The immediate issue is therefore not the new institutional design of European defence and security policy. It is focused on the Russian invasion of Ukraine, which was celebrated three years ago yesterday. Meeting in Kyiv, European leaders demanded, in the words of António Costa , a “just, lasting and comprehensive peace”, negotiated with both Ukraine and Europe at the table. Unfortunately, the meeting between the heads of American and Russian diplomacy in Saudi Arabia last week, as well as Trump’s public acceptance of Putin’s terms, do not help any negotiations to have a balanced outcome.
History teaches us that the horrors of war lead us to seek imperfect compromises. This was the case with the Munich Treaty of 1938, which was also negotiated without the presence of the country whose territorial integrity was being disputed. British Prime Minister Neville Chamberlain negotiated to allow Hitler to invade the Sudetenland in exchange for preserving the rest of Czechoslovakia. It was of little use when, within a year, German troops marched on Prague and shortly afterwards invaded Poland, starting the Second World War. There is no need to go that far. In 2015, a similar agreement in Minsk allowed Russia to consolidate its occupation of Crimea. It turned out as it did. If we give in now, we do not know whether Putin’s next war will be fought again from Kyiv or rather from Tbilisi, Riga or Tallinn.
Only a victory for Ukraine will put an end to Putin’s revenge and ensure lasting security conditions not only for Ukraine but for the whole of Europe. The biggest challenge is to be consistent with this conclusion. The response cannot be solely military or limited to Ukraine’s territory.

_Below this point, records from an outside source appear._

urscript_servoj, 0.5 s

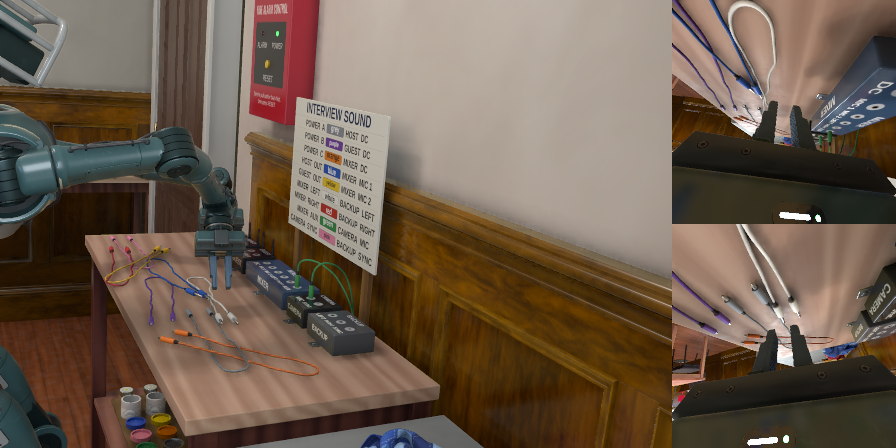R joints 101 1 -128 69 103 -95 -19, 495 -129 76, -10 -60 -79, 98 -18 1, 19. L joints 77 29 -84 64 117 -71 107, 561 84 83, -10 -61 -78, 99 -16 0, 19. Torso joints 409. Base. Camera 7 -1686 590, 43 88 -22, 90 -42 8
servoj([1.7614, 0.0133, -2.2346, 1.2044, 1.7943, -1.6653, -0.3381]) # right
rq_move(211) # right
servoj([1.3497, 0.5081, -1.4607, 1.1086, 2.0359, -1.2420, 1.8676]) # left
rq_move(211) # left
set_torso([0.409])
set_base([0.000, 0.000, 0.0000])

Today, threats are hybrid, with new theatres of operations emerging in the commercial, technological, informational and even demographic spheres . Take the case of the Romanian presidential election, which was annulled due to suspicions of Russian interference. In addition to increasing defense budgets, we must sound the alarm to defend its democracy and prosperity firmly and urgently.

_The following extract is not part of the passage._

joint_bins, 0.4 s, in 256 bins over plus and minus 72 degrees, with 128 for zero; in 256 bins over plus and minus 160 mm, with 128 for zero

On the other hand, Europe cannot turn in on itself while it deals with its own problems. On the diplomatic front, the American realignment could both increase China’s influence in the Global South and, by separating the waters, open up new opportunities for strategic rapprochement with these countries. In contrast to Trump’s threats regarding Panama, Canada or Greenland, a truly European foreign policy will reap greater political and economic benefits the less it is based on the law of the strongest and more on respect between peoples and international law.
Evoking Sérgio Godinho, Europe must go to war with its sights set on peace. In the world order that emerges from this crisis, we will only know peace if Europe is a protagonist in its own right and master of its own future.